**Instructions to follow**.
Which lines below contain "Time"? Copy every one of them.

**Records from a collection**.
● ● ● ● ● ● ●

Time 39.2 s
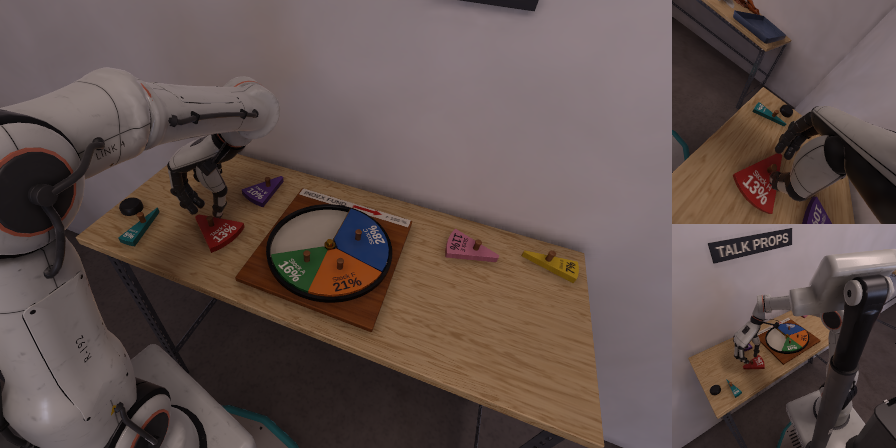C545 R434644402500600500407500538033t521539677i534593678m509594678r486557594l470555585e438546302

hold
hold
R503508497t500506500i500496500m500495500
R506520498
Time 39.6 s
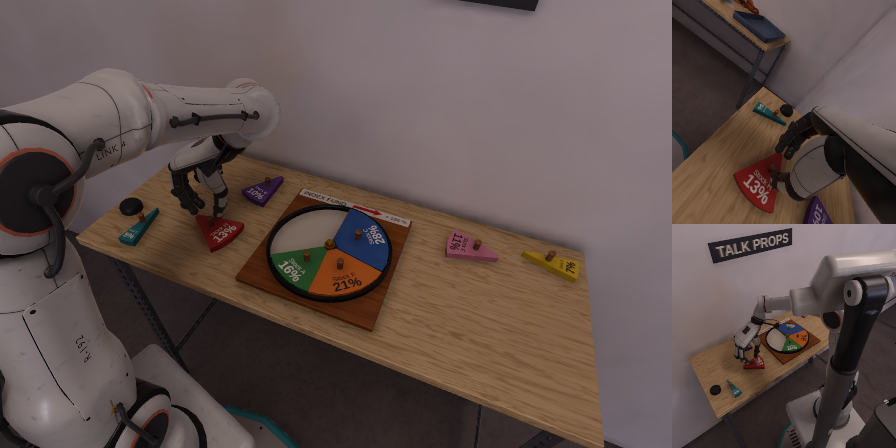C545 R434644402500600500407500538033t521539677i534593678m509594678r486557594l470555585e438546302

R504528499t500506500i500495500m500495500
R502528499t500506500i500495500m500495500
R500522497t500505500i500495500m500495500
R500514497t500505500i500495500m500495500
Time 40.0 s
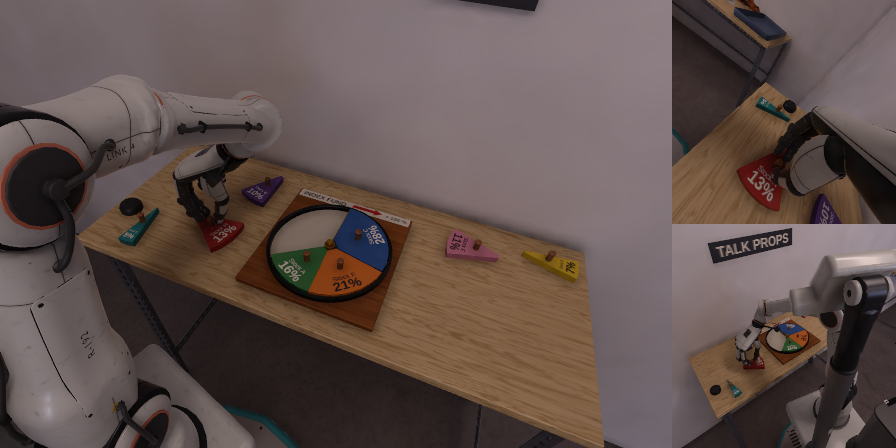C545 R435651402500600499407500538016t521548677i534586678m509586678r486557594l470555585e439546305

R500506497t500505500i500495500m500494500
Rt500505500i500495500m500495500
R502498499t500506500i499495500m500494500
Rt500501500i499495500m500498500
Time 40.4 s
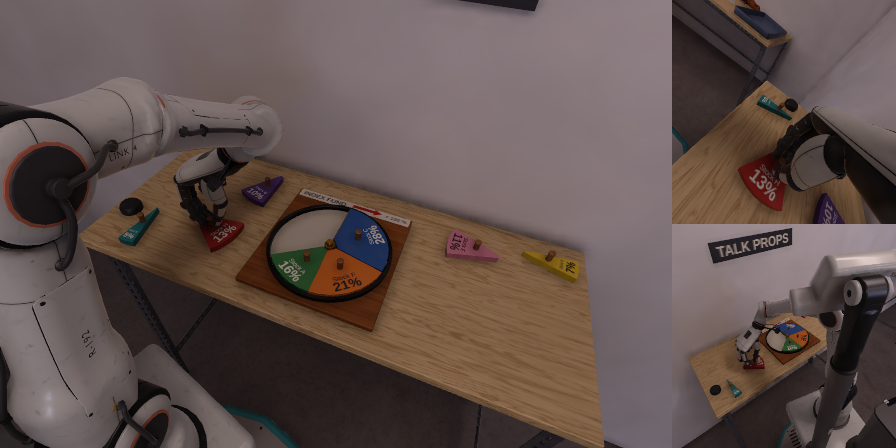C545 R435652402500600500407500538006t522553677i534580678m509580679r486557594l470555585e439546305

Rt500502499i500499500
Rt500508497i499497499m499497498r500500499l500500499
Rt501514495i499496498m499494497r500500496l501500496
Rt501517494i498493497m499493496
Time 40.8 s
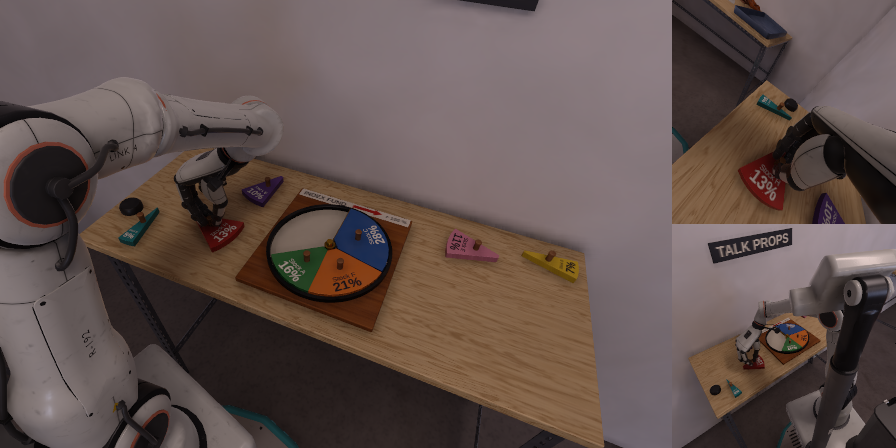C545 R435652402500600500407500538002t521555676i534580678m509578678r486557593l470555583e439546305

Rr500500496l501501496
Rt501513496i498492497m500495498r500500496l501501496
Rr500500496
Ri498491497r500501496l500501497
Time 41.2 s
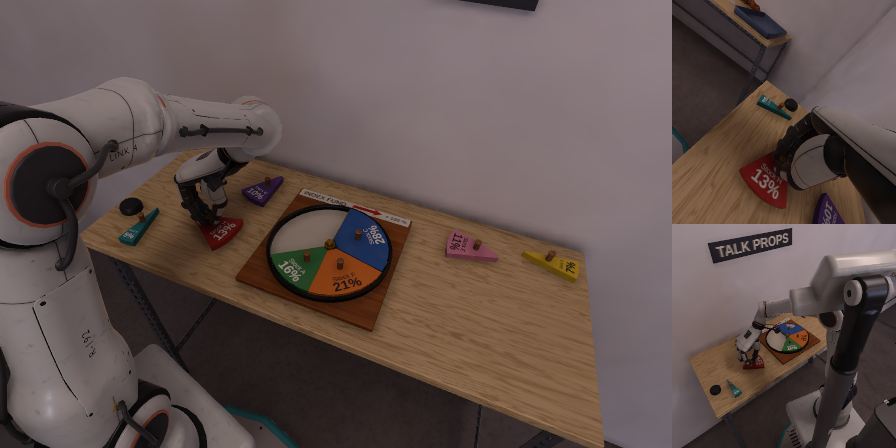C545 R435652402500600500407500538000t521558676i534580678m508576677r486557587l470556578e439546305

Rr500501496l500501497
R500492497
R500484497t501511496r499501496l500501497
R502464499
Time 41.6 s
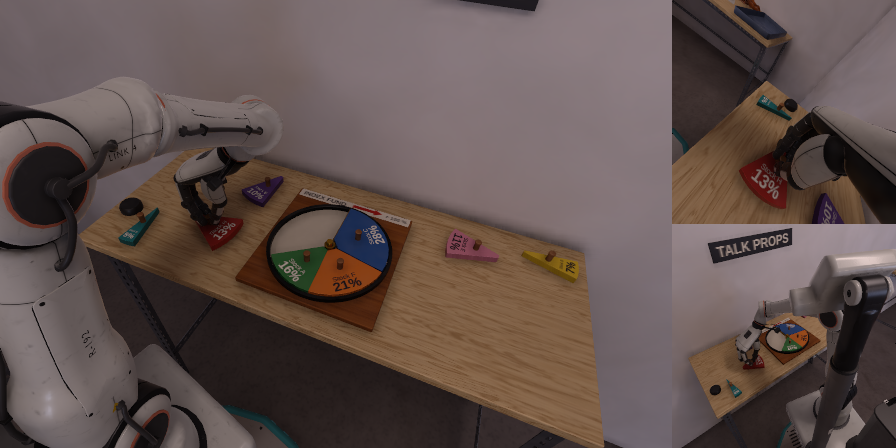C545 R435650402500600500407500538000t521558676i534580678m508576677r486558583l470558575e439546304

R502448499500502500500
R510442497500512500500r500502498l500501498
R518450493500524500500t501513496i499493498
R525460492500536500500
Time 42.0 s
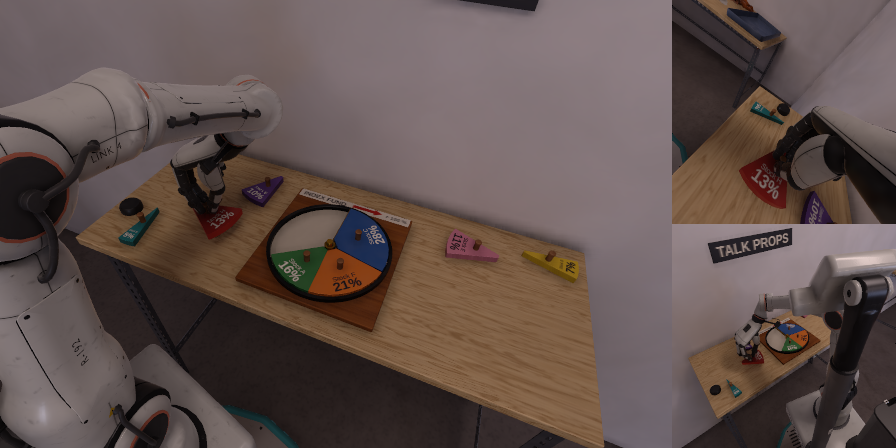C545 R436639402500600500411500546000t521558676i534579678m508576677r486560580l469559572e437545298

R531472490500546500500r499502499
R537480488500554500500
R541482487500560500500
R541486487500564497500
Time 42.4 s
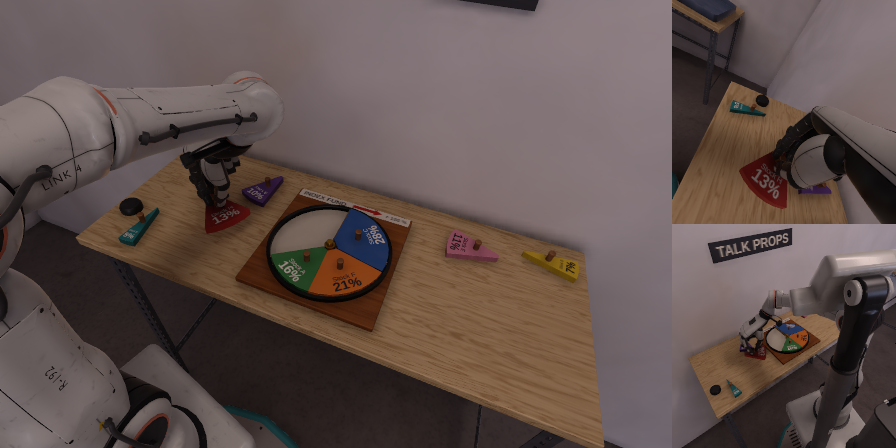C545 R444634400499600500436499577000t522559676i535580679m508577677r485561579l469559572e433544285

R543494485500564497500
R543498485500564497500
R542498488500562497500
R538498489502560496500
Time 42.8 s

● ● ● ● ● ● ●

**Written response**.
Time 39.2 s
Time 39.6 s
Time 40.0 s
Time 40.4 s
Time 40.8 s
Time 41.2 s
Time 41.6 s
Time 42.0 s
Time 42.4 s
Time 42.8 s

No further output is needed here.